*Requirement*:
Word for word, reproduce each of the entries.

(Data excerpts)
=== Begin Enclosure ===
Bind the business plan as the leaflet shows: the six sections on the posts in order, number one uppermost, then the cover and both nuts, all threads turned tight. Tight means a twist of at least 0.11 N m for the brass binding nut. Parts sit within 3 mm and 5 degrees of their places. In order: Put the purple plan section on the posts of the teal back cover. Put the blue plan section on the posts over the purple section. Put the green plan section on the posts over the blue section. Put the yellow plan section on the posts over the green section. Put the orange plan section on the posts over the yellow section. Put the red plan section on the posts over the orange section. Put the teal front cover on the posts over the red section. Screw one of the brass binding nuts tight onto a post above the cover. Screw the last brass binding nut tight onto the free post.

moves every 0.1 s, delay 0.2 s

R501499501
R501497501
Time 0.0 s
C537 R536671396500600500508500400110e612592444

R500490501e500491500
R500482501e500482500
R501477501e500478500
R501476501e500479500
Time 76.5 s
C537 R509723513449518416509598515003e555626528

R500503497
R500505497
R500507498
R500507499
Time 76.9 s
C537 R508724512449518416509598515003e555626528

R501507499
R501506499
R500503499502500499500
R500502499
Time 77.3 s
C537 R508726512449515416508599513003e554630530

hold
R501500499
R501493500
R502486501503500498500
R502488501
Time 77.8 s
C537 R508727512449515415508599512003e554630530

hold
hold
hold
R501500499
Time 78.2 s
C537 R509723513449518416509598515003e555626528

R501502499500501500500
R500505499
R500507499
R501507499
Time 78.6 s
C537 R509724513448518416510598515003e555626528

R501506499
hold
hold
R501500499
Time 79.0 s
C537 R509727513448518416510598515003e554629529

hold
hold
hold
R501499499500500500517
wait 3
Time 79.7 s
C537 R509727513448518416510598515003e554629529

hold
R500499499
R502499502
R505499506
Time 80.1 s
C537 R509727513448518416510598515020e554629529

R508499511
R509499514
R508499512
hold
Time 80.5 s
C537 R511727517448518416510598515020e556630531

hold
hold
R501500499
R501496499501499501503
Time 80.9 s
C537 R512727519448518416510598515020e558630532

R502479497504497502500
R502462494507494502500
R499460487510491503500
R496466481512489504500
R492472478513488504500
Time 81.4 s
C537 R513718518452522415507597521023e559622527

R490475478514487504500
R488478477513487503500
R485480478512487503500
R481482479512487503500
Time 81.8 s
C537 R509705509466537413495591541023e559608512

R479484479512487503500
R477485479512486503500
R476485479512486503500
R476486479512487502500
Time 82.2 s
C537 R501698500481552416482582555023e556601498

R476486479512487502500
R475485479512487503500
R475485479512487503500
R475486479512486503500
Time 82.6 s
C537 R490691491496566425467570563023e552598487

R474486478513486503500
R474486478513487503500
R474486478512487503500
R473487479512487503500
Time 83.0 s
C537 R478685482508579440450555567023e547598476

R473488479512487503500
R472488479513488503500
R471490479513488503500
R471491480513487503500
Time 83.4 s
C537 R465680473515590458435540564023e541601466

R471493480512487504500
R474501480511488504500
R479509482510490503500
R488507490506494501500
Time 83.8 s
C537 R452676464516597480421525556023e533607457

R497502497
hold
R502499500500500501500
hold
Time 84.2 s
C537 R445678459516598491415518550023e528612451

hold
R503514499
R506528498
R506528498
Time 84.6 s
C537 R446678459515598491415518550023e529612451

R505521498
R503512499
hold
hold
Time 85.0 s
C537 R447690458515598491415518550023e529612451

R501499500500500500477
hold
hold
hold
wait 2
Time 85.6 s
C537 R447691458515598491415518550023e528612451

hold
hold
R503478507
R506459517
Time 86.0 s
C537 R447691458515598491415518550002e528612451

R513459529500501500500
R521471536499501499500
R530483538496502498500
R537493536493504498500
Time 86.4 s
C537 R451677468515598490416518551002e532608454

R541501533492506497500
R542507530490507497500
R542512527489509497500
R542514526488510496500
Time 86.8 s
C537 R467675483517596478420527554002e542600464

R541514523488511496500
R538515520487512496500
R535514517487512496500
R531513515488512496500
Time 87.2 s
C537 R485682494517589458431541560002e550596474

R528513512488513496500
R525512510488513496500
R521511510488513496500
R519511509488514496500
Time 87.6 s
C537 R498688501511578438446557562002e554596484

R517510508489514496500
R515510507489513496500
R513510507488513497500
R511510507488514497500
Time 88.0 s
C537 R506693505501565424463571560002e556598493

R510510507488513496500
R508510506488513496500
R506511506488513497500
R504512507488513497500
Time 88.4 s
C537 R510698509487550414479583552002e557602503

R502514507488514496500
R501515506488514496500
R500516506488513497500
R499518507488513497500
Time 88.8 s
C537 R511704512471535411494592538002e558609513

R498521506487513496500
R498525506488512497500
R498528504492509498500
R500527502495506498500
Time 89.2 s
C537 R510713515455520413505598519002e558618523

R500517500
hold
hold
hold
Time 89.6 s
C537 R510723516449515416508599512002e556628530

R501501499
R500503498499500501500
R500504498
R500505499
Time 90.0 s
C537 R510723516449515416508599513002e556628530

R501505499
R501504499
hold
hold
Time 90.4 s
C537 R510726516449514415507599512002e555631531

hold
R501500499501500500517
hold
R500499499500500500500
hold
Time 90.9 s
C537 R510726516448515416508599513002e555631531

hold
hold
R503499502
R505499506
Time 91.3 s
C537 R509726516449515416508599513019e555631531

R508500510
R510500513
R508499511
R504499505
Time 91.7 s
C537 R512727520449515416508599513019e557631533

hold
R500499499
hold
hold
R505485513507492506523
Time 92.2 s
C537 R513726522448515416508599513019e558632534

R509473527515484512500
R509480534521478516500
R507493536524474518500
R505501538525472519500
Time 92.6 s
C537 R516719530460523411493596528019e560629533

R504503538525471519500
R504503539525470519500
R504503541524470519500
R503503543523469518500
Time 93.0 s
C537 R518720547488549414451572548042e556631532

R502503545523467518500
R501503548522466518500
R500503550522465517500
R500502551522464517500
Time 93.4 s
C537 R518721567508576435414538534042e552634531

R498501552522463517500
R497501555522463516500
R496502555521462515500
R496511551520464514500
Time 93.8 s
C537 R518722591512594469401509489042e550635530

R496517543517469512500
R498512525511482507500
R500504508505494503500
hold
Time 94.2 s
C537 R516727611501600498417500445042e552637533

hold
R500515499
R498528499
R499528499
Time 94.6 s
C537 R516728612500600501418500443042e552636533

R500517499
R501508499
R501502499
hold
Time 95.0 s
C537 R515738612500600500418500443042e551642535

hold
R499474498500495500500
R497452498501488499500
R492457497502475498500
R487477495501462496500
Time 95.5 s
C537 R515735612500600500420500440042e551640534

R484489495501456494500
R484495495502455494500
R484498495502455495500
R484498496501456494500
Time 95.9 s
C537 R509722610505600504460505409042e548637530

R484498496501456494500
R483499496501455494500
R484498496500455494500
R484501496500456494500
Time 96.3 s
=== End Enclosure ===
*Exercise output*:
Bind the business plan as the leaflet shows: the six sections on the posts in order, number one uppermost, then the cover and both nuts, all threads turned tight. Tight means a twist of at least 0.11 N m for the brass binding nut. Parts sit within 3 mm and 5 degrees of their places. In order: Put the purple plan section on the posts of the teal back cover. Put the blue plan section on the posts over the purple section. Put the green plan section on the posts over the blue section. Put the yellow plan section on the posts over the green section. Put the orange plan section on the posts over the yellow section. Put the red plan section on the posts over the orange section. Put the teal front cover on the posts over the red section. Screw one of the brass binding nuts tight onto a post above the cover. Screw the last brass binding nut tight onto the free post.

moves every 0.1 s, delay 0.2 s

R501499501
R501497501
Time 0.0 s
C537 R536671396500600500508500400110e612592444

R500490501e500491500
R500482501e500482500
R501477501e500478500
R501476501e500479500
Time 76.5 s
C537 R509723513449518416509598515003e555626528

R500503497
R500505497
R500507498
R500507499
Time 76.9 s
C537 R508724512449518416509598515003e555626528

R501507499
R501506499
R500503499502500499500
R500502499
Time 77.3 s
C537 R508726512449515416508599513003e554630530

hold
R501500499
R501493500
R502486501503500498500
R502488501
Time 77.8 s
C537 R508727512449515415508599512003e554630530

hold
hold
hold
R501500499
Time 78.2 s
C537 R509723513449518416509598515003e555626528

R501502499500501500500
R500505499
R500507499
R501507499
Time 78.6 s
C537 R509724513448518416510598515003e555626528

R501506499
hold
hold
R501500499
Time 79.0 s
C537 R509727513448518416510598515003e554629529

hold
hold
hold
R501499499500500500517
wait 3
Time 79.7 s
C537 R509727513448518416510598515003e554629529

hold
R500499499
R502499502
R505499506
Time 80.1 s
C537 R509727513448518416510598515020e554629529

R508499511
R509499514
R508499512
hold
Time 80.5 s
C537 R511727517448518416510598515020e556630531

hold
hold
R501500499
R501496499501499501503
Time 80.9 s
C537 R512727519448518416510598515020e558630532

R502479497504497502500
R502462494507494502500
R499460487510491503500
R496466481512489504500
R492472478513488504500
Time 81.4 s
C537 R513718518452522415507597521023e559622527

R490475478514487504500
R488478477513487503500
R485480478512487503500
R481482479512487503500
Time 81.8 s
C537 R509705509466537413495591541023e559608512

R479484479512487503500
R477485479512486503500
R476485479512486503500
R476486479512487502500
Time 82.2 s
C537 R501698500481552416482582555023e556601498

R476486479512487502500
R475485479512487503500
R475485479512487503500
R475486479512486503500
Time 82.6 s
C537 R490691491496566425467570563023e552598487

R474486478513486503500
R474486478513487503500
R474486478512487503500
R473487479512487503500
Time 83.0 s
C537 R478685482508579440450555567023e547598476

R473488479512487503500
R472488479513488503500
R471490479513488503500
R471491480513487503500
Time 83.4 s
C537 R465680473515590458435540564023e541601466

R471493480512487504500
R474501480511488504500
R479509482510490503500
R488507490506494501500
Time 83.8 s
C537 R452676464516597480421525556023e533607457

R497502497
hold
R502499500500500501500
hold
Time 84.2 s
C537 R445678459516598491415518550023e528612451

hold
R503514499
R506528498
R506528498
Time 84.6 s
C537 R446678459515598491415518550023e529612451

R505521498
R503512499
hold
hold
Time 85.0 s
C537 R447690458515598491415518550023e529612451

R501499500500500500477
hold
hold
hold
wait 2
Time 85.6 s
C537 R447691458515598491415518550023e528612451

hold
hold
R503478507
R506459517
Time 86.0 s
C537 R447691458515598491415518550002e528612451

R513459529500501500500
R521471536499501499500
R530483538496502498500
R537493536493504498500
Time 86.4 s
C537 R451677468515598490416518551002e532608454

R541501533492506497500
R542507530490507497500
R542512527489509497500
R542514526488510496500
Time 86.8 s
C537 R467675483517596478420527554002e542600464

R541514523488511496500
R538515520487512496500
R535514517487512496500
R531513515488512496500
Time 87.2 s
C537 R485682494517589458431541560002e550596474

R528513512488513496500
R525512510488513496500
R521511510488513496500
R519511509488514496500
Time 87.6 s
C537 R498688501511578438446557562002e554596484

R517510508489514496500
R515510507489513496500
R513510507488513497500
R511510507488514497500
Time 88.0 s
C537 R506693505501565424463571560002e556598493

R510510507488513496500
R508510506488513496500
R506511506488513497500
R504512507488513497500
Time 88.4 s
C537 R510698509487550414479583552002e557602503

R502514507488514496500
R501515506488514496500
R500516506488513497500
R499518507488513497500
Time 88.8 s
C537 R511704512471535411494592538002e558609513

R498521506487513496500
R498525506488512497500
R498528504492509498500
R500527502495506498500
Time 89.2 s
C537 R510713515455520413505598519002e558618523

R500517500
hold
hold
hold
Time 89.6 s
C537 R510723516449515416508599512002e556628530

R501501499
R500503498499500501500
R500504498
R500505499
Time 90.0 s
C537 R510723516449515416508599513002e556628530

R501505499
R501504499
hold
hold
Time 90.4 s
C537 R510726516449514415507599512002e555631531

hold
R501500499501500500517
hold
R500499499500500500500
hold
Time 90.9 s
C537 R510726516448515416508599513002e555631531

hold
hold
R503499502
R505499506
Time 91.3 s
C537 R509726516449515416508599513019e555631531

R508500510
R510500513
R508499511
R504499505
Time 91.7 s
C537 R512727520449515416508599513019e557631533

hold
R500499499
hold
hold
R505485513507492506523
Time 92.2 s
C537 R513726522448515416508599513019e558632534

R509473527515484512500
R509480534521478516500
R507493536524474518500
R505501538525472519500
Time 92.6 s
C537 R516719530460523411493596528019e560629533

R504503538525471519500
R504503539525470519500
R504503541524470519500
R503503543523469518500
Time 93.0 s
C537 R518720547488549414451572548042e556631532

R502503545523467518500
R501503548522466518500
R500503550522465517500
R500502551522464517500
Time 93.4 s
C537 R518721567508576435414538534042e552634531

R498501552522463517500
R497501555522463516500
R496502555521462515500
R496511551520464514500
Time 93.8 s
C537 R518722591512594469401509489042e550635530

R496517543517469512500
R498512525511482507500
R500504508505494503500
hold
Time 94.2 s
C537 R516727611501600498417500445042e552637533

hold
R500515499
R498528499
R499528499
Time 94.6 s
C537 R516728612500600501418500443042e552636533

R500517499
R501508499
R501502499
hold
Time 95.0 s
C537 R515738612500600500418500443042e551642535

hold
R499474498500495500500
R497452498501488499500
R492457497502475498500
R487477495501462496500
Time 95.5 s
C537 R515735612500600500420500440042e551640534

R484489495501456494500
R484495495502455494500
R484498495502455495500
R484498496501456494500
Time 95.9 s
C537 R509722610505600504460505409042e548637530

R484498496501456494500
R483499496501455494500
R484498496500455494500
R484501496500456494500
Time 96.3 s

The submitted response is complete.